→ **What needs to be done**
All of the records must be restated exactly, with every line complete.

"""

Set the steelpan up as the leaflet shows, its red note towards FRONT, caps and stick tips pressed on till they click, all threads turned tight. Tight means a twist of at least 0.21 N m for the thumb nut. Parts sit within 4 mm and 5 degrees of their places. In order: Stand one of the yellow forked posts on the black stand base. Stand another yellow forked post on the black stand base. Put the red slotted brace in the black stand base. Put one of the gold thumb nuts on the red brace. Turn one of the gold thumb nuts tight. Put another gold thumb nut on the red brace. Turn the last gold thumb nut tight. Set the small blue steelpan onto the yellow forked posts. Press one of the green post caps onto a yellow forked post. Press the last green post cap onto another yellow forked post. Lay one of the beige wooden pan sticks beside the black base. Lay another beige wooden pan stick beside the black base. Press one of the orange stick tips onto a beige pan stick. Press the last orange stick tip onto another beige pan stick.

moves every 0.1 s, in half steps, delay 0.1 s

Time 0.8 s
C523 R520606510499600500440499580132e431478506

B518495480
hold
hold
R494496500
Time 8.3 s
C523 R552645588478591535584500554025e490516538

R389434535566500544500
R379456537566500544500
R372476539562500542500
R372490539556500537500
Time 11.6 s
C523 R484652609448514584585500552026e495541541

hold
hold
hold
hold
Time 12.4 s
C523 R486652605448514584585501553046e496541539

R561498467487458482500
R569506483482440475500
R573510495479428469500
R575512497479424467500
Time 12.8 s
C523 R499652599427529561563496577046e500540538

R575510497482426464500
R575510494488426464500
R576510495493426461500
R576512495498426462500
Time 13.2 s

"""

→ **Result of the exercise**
Set the steelpan up as the leaflet shows, its red note towards FRONT, caps and stick tips pressed on till they click, all threads turned tight. Tight means a twist of at least 0.21 N m for the thumb nut. Parts sit within 4 mm and 5 degrees of their places. In order: Stand one of the yellow forked posts on the black stand base. Stand another yellow forked post on the black stand base. Put the red slotted brace in the black stand base. Put one of the gold thumb nuts on the red brace. Turn one of the gold thumb nuts tight. Put another gold thumb nut on the red brace. Turn the last gold thumb nut tight. Set the small blue steelpan onto the yellow forked posts. Press one of the green post caps onto a yellow forked post. Press the last green post cap onto another yellow forked post. Lay one of the beige wooden pan sticks beside the black base. Lay another beige wooden pan stick beside the black base. Press one of the orange stick tips onto a beige pan stick. Press the last orange stick tip onto another beige pan stick.

moves every 0.1 s, in half steps, delay 0.1 s

Time 0.8 s
C523 R520606510499600500440499580132e431478506

B518495480
hold
hold
R494496500
Time 8.3 s
C523 R552645588478591535584500554025e490516538

R389434535566500544500
R379456537566500544500
R372476539562500542500
R372490539556500537500
Time 11.6 s
C523 R484652609448514584585500552026e495541541

hold
hold
hold
hold
Time 12.4 s
C523 R486652605448514584585501553046e496541539

R561498467487458482500
R569506483482440475500
R573510495479428469500
R575512497479424467500
Time 12.8 s
C523 R499652599427529561563496577046e500540538

R575510497482426464500
R575510494488426464500
R576510495493426461500
R576512495498426462500
Time 13.2 s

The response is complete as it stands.